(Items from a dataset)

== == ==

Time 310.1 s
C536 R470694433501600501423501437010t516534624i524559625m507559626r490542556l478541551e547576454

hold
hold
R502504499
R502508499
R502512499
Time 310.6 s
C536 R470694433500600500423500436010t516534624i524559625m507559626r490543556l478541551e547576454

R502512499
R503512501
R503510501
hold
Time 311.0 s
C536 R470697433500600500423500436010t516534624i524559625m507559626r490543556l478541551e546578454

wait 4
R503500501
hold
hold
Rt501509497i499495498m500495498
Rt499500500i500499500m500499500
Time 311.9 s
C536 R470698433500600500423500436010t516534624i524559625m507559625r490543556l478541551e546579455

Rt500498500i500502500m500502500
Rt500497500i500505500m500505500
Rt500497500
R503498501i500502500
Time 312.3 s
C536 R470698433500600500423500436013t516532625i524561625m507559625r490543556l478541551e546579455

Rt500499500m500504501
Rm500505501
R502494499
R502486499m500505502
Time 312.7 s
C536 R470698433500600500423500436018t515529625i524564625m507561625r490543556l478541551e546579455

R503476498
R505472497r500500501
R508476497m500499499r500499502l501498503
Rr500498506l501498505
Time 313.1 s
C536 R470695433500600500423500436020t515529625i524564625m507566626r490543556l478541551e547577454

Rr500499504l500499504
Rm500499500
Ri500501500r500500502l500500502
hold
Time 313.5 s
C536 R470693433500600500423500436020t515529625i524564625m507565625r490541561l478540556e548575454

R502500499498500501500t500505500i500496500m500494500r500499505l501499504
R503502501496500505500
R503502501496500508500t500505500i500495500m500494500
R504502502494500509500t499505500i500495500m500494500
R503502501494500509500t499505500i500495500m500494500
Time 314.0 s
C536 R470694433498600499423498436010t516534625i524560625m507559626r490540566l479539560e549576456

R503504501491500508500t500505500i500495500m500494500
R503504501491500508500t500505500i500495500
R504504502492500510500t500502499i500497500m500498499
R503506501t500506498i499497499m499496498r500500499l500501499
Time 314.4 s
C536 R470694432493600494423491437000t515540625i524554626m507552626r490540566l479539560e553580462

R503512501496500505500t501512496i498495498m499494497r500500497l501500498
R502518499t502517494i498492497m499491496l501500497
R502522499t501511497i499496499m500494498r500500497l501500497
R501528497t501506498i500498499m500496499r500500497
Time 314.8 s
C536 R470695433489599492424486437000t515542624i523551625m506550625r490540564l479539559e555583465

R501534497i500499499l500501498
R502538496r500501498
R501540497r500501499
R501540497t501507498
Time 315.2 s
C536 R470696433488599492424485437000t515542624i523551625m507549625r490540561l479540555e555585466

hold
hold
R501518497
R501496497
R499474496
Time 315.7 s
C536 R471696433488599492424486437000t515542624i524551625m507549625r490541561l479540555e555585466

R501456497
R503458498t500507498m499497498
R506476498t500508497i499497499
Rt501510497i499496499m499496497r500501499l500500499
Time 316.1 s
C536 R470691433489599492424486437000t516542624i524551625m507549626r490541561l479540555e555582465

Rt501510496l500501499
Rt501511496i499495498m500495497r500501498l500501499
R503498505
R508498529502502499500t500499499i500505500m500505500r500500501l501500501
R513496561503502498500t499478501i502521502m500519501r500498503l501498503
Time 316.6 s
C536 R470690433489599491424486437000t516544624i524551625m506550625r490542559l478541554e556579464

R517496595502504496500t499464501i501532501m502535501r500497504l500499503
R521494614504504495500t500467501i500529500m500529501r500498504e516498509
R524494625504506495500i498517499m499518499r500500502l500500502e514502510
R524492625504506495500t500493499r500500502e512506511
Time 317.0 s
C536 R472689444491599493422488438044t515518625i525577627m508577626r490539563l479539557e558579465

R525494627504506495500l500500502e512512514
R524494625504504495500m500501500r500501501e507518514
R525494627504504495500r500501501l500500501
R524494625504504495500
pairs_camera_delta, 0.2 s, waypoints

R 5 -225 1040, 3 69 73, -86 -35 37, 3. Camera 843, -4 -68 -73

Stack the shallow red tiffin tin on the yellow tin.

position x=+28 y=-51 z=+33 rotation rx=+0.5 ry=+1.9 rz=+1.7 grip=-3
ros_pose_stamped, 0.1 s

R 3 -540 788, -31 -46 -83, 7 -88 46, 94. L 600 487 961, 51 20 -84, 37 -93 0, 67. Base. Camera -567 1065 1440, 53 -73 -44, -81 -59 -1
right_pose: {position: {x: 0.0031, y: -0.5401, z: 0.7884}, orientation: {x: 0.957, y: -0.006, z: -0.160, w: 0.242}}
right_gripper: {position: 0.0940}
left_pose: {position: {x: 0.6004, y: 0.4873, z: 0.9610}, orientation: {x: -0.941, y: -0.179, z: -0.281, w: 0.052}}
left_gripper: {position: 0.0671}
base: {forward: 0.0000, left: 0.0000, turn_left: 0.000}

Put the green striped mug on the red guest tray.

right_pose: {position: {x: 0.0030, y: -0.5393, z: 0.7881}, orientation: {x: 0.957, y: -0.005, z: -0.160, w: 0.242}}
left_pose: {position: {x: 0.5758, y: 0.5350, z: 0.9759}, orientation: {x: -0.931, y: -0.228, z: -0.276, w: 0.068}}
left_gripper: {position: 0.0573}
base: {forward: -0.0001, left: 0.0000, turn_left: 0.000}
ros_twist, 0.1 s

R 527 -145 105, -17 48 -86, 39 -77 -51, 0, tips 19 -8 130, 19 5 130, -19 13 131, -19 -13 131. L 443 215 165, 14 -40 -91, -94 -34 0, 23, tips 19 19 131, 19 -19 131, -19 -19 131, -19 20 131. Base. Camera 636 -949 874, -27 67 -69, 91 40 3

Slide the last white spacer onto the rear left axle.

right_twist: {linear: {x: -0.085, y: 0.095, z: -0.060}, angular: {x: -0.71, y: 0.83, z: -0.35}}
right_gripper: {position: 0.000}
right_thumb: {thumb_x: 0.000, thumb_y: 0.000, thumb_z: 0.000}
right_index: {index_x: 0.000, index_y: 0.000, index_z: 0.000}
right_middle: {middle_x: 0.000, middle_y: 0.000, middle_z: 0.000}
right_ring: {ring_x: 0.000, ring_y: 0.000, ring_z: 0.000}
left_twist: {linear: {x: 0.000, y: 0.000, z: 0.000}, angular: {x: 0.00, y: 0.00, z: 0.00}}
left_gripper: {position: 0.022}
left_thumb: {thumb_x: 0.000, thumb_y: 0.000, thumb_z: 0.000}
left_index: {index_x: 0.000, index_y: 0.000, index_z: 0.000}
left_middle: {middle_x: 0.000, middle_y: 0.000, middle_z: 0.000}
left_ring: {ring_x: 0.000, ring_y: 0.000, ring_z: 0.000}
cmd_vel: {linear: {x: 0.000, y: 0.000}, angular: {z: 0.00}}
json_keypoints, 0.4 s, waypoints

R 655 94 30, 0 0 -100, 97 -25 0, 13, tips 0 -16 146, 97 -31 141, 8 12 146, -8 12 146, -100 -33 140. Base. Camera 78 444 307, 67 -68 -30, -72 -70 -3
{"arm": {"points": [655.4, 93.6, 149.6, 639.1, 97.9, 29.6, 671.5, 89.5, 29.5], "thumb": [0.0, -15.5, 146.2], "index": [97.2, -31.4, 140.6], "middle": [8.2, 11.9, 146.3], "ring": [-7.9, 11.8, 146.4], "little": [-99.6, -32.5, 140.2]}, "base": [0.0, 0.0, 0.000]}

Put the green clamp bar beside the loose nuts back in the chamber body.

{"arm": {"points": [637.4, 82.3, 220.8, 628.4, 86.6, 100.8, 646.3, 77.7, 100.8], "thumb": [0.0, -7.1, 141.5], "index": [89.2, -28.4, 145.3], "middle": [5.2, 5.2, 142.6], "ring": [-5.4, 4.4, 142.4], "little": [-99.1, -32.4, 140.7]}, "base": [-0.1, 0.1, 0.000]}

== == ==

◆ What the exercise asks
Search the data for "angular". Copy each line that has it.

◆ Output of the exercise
right_twist: {linear: {x: -0.085, y: 0.095, z: -0.060}, angular: {x: -0.71, y: 0.83, z: -0.35}}
left_twist: {linear: {x: 0.000, y: 0.000, z: 0.000}, angular: {x: 0.00, y: 0.00, z: 0.00}}
cmd_vel: {linear: {x: 0.000, y: 0.000}, angular: {z: 0.00}}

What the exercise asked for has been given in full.